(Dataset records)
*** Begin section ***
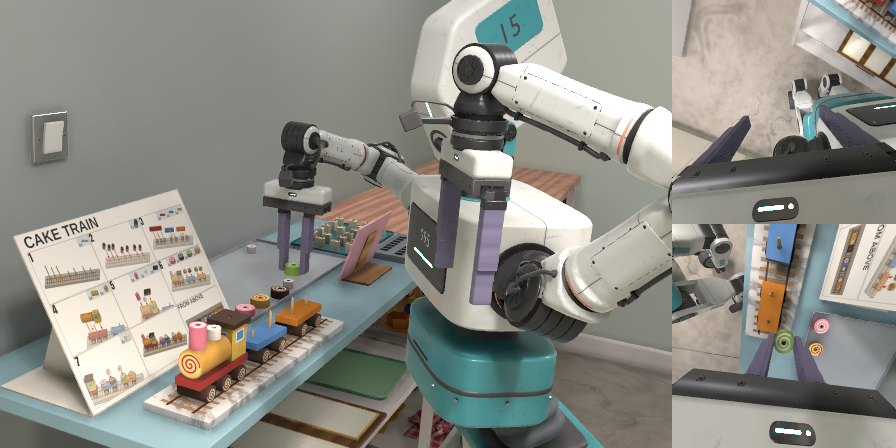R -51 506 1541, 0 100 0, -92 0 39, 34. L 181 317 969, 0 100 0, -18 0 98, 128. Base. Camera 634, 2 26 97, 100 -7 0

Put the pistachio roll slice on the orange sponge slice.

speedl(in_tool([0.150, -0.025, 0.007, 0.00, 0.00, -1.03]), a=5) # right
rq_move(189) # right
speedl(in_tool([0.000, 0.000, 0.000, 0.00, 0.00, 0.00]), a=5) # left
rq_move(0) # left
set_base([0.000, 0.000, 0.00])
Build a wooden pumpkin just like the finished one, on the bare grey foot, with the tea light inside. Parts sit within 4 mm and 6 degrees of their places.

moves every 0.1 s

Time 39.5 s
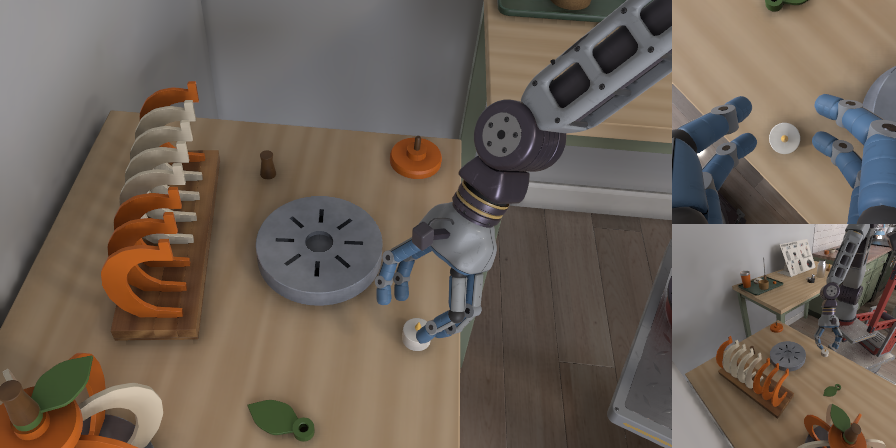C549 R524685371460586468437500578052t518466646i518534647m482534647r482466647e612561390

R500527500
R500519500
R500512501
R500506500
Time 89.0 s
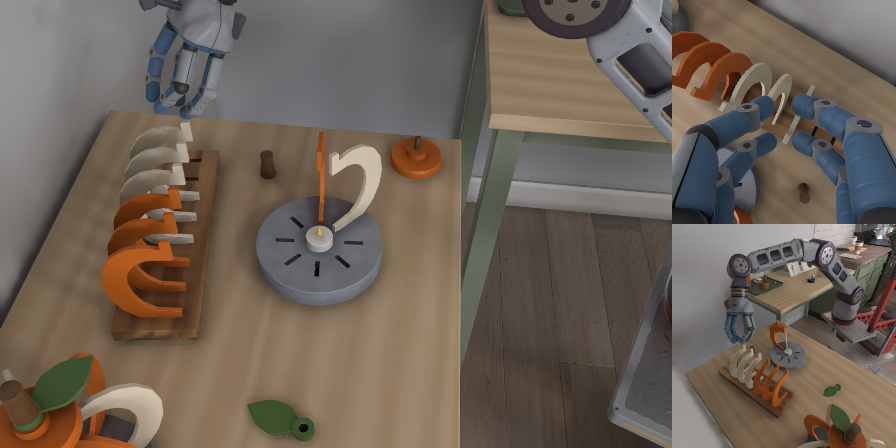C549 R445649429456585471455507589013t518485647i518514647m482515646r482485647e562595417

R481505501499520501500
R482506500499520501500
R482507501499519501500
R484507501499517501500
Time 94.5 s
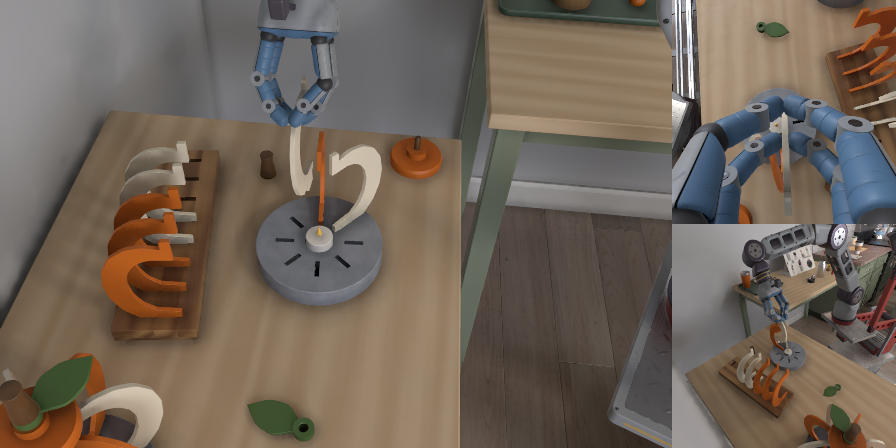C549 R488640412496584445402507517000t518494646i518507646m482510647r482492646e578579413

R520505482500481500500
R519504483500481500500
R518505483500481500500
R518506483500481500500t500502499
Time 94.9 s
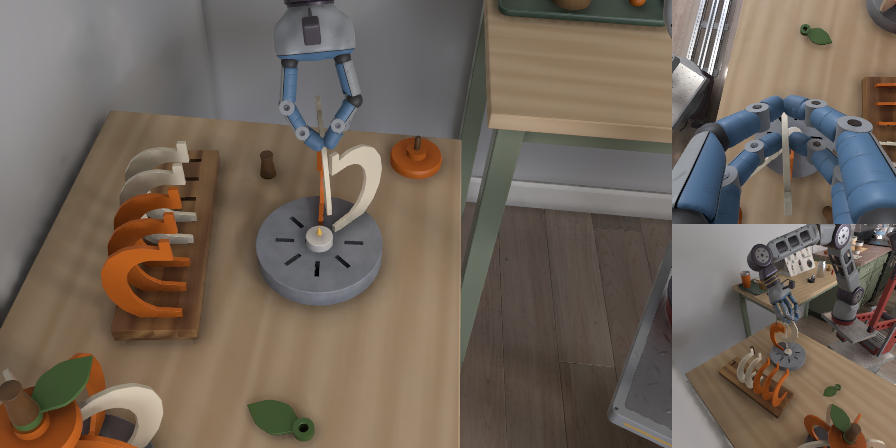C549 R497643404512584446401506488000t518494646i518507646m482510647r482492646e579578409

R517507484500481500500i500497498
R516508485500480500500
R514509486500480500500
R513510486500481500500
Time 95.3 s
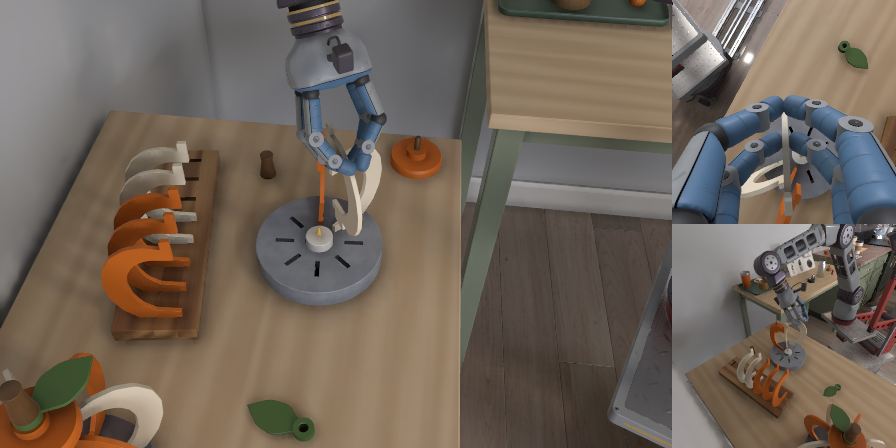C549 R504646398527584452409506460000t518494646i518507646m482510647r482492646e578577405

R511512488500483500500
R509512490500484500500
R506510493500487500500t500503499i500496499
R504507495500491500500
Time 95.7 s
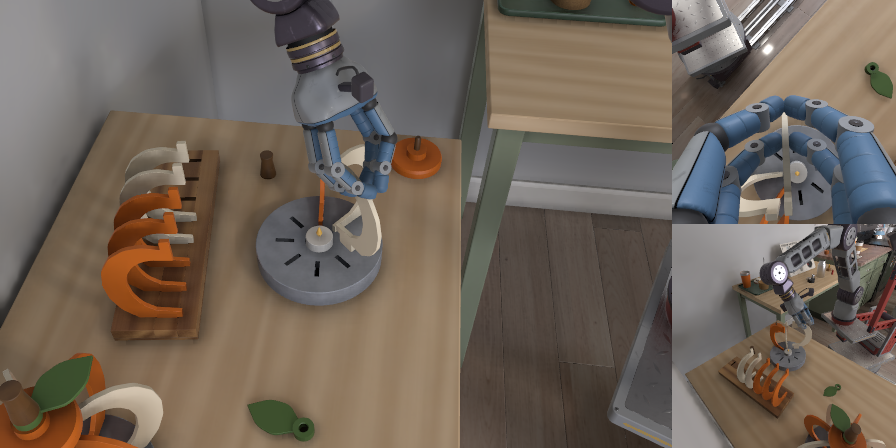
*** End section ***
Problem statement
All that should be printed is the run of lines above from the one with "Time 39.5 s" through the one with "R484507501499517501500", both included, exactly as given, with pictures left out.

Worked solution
Time 39.5 s
C549 R524685371460586468437500578052t518466646i518534647m482534647r482466647e612561390

R500527500
R500519500
R500512501
R500506500
Time 89.0 s
C549 R445649429456585471455507589013t518485647i518514647m482515646r482485647e562595417

R481505501499520501500
R482506500499520501500
R482507501499519501500
R484507501499517501500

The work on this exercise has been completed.